我正在试用中提供的contenxtawarespellcheckerhttps://medium.com/spark-nlp/applying-context-aware-spell-checking-in-spark-nlp-3c29c46963bc
管道中的第一个组件是文档组装器
from sparknlp.annotator import *
from sparknlp.base import *
import sparknlp
spark = sparknlp.start()
documentAssembler = DocumentAssembler()\
.setInputCol("text")\
.setOutputCol("document")
运行失败时的上述代码如下
Traceback (most recent call last):
File "<stdin>", line 1, in <module>
File "C:\Users\pab\AppData\Local\Continuum\anaconda3.7\envs\MailChecker\lib\site-packages\pyspark\__init__.py", line 110, in wrapper
return func(self,**kwargs)
File "C:\Users\pab\AppData\Local\Continuum\anaconda3.7\envs\MailChecker\lib\site-packages\sparknlp\base.py", line 148, in __init__
super(DocumentAssembler, self).__init__(classname="com.johnsnowlabs.nlp.DocumentAssembler")
File "C:\Users\pab\AppData\Local\Continuum\anaconda3.7\envs\MailChecker\lib\site-packages\pyspark\__init__.py", line 110, in wrapper
return func(self,**kwargs)
File "C:\Users\pab\AppData\Local\Continuum\anaconda3.7\envs\MailChecker\lib\site-packages\sparknlp\internal.py", line 72, in __init__
self._java_obj = self._new_java_obj(classname, self.uid)

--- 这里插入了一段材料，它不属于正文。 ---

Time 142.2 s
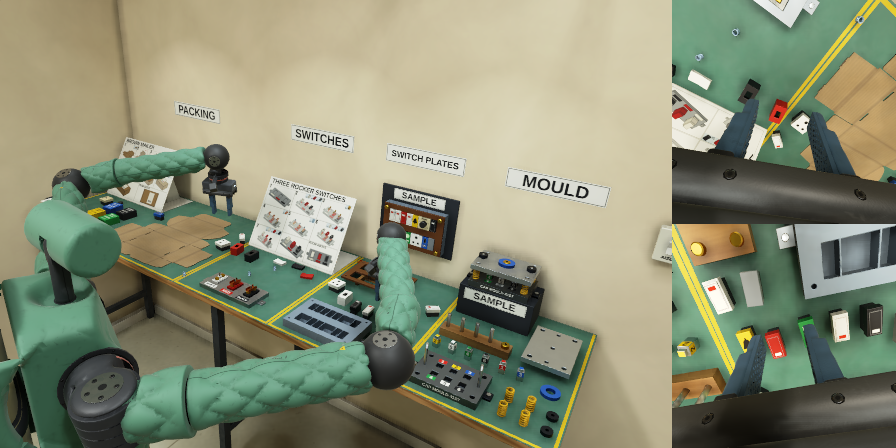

File "C:\Users\pab\AppData\Local\Continuum\anaconda3.7\envs\MailChecker\lib\site-packages\pyspark\ml\wrapper.py", line 69, in _new_java_obj
return java_obj(*java_args)
File "C:\Users\pab\AppData\Local\Continuum\anaconda3.7\envs\MailChecker\lib\site-packages\pyspark\python\lib\py4j-0.10.9-src.zip\py4j\java_gateway.py", line 1569, in __call__
File "C:\Users\pab\AppData\Local\Continuum\anaconda3.7\envs\MailChecker\lib\site-packages\pyspark\sql\utils.py", line 131, in deco
return f(*a,**kw)
File "C:\Users\pab\AppData\Local\Continuum\anaconda3.7\envs\MailChecker\lib\site-packages\pyspark\python\lib\py4j-0.10.9-src.zip\py4j\protocol.py", line 328, in get_return_value
py4j.protocol.Py4JJavaError: An error occurred while calling None.com.johnsnowlabs.nlp.DocumentAssembler.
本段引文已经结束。